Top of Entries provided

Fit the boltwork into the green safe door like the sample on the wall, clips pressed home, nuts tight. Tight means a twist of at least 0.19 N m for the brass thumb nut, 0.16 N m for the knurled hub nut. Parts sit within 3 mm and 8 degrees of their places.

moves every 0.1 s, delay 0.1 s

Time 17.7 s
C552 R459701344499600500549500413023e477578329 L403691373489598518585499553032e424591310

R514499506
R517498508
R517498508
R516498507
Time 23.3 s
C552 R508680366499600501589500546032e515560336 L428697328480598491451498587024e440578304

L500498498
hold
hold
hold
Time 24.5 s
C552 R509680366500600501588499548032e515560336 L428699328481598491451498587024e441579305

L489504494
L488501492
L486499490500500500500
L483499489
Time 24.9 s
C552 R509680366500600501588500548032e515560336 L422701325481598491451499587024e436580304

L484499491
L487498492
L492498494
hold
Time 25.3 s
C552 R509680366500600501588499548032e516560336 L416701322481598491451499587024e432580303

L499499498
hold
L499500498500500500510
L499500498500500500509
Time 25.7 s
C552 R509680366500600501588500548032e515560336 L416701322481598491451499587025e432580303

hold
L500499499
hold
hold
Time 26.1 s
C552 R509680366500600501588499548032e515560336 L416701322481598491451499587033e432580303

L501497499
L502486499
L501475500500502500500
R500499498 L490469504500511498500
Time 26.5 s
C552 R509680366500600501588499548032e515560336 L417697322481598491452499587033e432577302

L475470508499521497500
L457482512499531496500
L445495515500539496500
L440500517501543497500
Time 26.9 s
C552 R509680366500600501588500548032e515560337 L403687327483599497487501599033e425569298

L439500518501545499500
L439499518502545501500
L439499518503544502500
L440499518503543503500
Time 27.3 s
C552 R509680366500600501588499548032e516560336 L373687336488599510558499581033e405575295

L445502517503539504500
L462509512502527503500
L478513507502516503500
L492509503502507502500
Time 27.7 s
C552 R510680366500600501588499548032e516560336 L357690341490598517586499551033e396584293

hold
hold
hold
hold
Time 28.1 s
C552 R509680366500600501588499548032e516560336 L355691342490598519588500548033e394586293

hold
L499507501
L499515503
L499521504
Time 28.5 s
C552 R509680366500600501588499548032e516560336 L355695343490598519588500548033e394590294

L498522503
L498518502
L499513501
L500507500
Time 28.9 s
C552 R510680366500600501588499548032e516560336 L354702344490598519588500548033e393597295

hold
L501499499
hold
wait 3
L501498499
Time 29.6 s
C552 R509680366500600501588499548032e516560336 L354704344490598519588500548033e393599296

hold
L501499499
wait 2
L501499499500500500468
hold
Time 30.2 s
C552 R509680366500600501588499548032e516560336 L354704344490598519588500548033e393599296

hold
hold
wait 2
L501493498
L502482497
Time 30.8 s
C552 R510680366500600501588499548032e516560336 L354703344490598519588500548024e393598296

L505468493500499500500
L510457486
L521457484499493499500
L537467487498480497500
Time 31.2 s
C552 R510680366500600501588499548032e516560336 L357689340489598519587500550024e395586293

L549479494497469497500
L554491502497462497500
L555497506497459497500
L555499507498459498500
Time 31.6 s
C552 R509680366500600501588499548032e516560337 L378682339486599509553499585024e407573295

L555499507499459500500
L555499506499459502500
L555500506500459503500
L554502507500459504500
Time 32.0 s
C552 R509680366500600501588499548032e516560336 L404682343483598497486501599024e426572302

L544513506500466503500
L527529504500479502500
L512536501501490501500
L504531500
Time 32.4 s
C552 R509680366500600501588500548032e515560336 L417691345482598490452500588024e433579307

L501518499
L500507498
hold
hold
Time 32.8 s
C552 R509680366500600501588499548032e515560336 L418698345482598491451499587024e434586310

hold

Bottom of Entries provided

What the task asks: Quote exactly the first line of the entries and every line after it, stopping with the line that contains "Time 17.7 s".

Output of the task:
Fit the boltwork into the green safe door like the sample on the wall, clips pressed home, nuts tight. Tight means a twist of at least 0.19 N m for the brass thumb nut, 0.16 N m for the knurled hub nut. Parts sit within 3 mm and 8 degrees of their places.

moves every 0.1 s, delay 0.1 s

Time 17.7 s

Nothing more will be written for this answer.